6CH_{3}COOH + Nd_{2}O_{3} → 2Nd(CH_{3}COO)_{3} + 3H_{2}O

3CH_{3}COOH + Nd(OH)_{3} → Nd(CH_{3}COO)_{3} + 3H_{2}O

6CH_{3}COOH + Nd_{2}(CO_{3})_{3} → 2Nd(CH_{3}COO)_{3} + 3H_{2}O + 3CO_{2}↑

It can also be formed in a reaction with a neodymium magnet and acetic acid:

20CH_{3}COOH + Nd_{2}Fe_{14}B → 2Nd(CH_{3}COO)_{3} + 7Fe(CH_{3}COO)_{2} + 10H_{2} + B

The reaction of neodymium(III) chloride and sodium acetate can also produce neodymium(III) acetate:

NdCl_{3} + 3Na(CH_{3}COO) → Nd(CH_{3}COO)_{3} + 3NaCl

It can also be formed by reacting any neodymium salt with acetic acid. Anhydrous neodymium(III) acetate can be obtained by direct oxidation of neodymium with malonic acid in a glass ampoule at 180 °C. It is also possible to prepare the hydrate by dissolving neodymium(III) oxide in glacial acetic acid, alkalinizing it to a pH value of 4 with sodium hydroxide, and then slowly evaporating the solution. With different pH values, different hydrates can be obtained.

==Uses==
Neodymium(III) acetate can be used for:
- Making ultra high purity compounds
- Making catalysts
- Making nanoscale materials
- A substitute for uranyl acetate in electron microscopy
- Preparing nanoparticles of neodymium(III) oxide.

It might also be used as:
- a skin-conditioner
- an antimicrobial
- a colorant.

===Substitute for uranyl acetate===
Uranyl acetate has been the standard contrasting agent in transmission electron microscopy (TEM) for decades. However, its use is increasingly hampered by regulations by governments due to its radioactive properties as well as its high toxicity. Therefore, alternatives are being searched for, including lanthanides or platinum blue as well as the use of less defined substances such as oolong tea extract. Despite these published alternatives, uranyl acetate is still the standard for EM contrasting.

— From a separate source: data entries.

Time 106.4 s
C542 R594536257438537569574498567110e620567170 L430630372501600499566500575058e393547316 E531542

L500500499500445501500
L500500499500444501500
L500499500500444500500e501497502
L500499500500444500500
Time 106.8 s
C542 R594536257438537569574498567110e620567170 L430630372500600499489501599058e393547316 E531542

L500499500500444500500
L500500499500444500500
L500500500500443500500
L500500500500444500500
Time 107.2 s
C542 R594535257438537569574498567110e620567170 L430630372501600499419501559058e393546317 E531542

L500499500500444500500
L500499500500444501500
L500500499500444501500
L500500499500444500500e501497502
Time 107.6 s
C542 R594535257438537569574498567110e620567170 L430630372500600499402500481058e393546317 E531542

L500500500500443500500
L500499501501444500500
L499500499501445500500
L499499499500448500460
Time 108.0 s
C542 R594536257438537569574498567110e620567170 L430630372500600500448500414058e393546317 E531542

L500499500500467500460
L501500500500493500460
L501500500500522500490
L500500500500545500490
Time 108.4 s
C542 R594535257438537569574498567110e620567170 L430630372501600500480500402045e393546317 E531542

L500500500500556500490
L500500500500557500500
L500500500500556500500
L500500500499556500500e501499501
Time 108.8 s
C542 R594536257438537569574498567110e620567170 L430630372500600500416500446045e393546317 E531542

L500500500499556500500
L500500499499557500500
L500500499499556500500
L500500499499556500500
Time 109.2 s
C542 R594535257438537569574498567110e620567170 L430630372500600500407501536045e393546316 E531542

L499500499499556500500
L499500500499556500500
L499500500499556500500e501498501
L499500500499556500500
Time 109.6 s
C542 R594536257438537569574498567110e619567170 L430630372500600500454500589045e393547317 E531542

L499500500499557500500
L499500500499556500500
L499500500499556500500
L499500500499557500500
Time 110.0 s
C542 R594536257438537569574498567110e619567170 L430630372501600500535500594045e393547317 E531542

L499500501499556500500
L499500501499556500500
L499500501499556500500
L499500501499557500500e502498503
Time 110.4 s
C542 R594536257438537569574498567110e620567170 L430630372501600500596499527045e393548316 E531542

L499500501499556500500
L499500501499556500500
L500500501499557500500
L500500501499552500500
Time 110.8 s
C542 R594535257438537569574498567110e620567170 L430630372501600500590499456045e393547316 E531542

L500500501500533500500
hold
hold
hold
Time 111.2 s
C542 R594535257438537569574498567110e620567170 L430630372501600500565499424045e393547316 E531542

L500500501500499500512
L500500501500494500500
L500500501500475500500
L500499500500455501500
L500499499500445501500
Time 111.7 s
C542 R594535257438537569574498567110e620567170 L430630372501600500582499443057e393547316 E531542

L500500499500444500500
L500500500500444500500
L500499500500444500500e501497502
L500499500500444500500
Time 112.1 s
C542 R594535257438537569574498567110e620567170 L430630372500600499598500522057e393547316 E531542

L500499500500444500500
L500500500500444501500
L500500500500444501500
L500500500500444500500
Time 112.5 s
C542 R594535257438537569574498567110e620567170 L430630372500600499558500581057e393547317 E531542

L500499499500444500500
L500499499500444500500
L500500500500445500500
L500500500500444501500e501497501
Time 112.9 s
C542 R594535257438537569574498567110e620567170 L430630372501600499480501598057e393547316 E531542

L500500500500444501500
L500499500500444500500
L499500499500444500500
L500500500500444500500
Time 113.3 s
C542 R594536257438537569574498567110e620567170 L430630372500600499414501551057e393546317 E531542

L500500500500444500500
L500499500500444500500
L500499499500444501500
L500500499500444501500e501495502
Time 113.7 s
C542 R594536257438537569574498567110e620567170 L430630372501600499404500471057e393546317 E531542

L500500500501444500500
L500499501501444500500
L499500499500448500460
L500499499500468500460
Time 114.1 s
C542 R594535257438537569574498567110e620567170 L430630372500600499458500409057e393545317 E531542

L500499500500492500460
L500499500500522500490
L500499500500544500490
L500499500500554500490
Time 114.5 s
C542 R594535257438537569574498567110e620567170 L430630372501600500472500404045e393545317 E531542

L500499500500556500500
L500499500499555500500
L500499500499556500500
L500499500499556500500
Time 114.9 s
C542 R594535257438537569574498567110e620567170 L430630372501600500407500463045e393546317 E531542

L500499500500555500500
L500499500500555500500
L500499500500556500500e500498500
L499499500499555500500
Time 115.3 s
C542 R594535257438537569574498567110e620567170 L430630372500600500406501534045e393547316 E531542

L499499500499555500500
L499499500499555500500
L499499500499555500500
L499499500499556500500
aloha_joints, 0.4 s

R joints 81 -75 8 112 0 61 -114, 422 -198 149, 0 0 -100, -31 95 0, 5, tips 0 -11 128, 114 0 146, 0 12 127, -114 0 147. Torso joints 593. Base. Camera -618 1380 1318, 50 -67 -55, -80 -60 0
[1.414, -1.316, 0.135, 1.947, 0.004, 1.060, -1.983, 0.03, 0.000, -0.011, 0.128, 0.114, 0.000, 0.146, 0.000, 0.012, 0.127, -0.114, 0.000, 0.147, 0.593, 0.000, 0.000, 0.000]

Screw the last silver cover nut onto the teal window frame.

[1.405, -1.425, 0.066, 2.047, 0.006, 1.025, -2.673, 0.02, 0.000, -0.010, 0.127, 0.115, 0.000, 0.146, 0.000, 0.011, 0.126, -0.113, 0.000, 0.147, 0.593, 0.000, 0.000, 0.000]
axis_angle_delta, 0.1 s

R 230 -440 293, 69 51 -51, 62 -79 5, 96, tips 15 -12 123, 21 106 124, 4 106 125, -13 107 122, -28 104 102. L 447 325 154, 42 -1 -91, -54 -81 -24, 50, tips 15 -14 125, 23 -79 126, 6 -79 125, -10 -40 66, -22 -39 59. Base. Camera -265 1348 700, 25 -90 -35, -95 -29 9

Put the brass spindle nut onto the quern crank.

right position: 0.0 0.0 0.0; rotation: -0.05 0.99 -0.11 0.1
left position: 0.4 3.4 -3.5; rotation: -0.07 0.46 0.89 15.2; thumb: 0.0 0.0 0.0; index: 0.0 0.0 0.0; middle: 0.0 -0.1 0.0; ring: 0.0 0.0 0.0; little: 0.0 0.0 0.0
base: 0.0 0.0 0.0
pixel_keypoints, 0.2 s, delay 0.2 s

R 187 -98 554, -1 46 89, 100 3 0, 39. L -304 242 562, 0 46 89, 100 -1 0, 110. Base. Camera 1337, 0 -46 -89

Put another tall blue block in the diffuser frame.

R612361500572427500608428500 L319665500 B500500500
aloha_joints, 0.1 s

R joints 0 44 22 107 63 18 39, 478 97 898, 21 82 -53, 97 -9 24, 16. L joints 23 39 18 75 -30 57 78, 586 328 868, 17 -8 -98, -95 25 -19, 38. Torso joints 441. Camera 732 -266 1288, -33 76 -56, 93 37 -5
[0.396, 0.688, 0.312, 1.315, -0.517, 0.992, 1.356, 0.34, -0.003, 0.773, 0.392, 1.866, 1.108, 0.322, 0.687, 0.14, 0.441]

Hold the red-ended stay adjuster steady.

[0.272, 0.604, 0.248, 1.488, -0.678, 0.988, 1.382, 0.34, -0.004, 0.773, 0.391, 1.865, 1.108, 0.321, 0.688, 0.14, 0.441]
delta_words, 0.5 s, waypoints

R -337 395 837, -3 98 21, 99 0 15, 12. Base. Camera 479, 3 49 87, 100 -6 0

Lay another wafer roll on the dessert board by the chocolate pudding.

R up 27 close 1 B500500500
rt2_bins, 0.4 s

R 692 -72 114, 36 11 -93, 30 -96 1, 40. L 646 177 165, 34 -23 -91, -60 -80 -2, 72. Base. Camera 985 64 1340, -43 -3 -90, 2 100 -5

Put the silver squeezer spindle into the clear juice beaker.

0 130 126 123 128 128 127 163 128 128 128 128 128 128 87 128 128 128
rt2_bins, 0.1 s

In the periodic table the vertical ordering of elements in groups is based on the presence of the same number of electrons in their outermost shell, which determines their chemical and physical properties. Because neodymium (Nd) is right above uranium (U) the chemical properties of uranyl acetate and neodymium(III) acetate would be very similar in binding to tissue in ultrathin sections thus leading to a similar amount of contrast.

===Glass===
Neodymium(III) acetate can also be used for glass, crystal and capacitors. It is useful in protective lenses for welding goggles. It is also used in cathode ray tube screens to increase the contrast between red and green tones. It is highly valued in glass making because of its attractive purple tint to glass.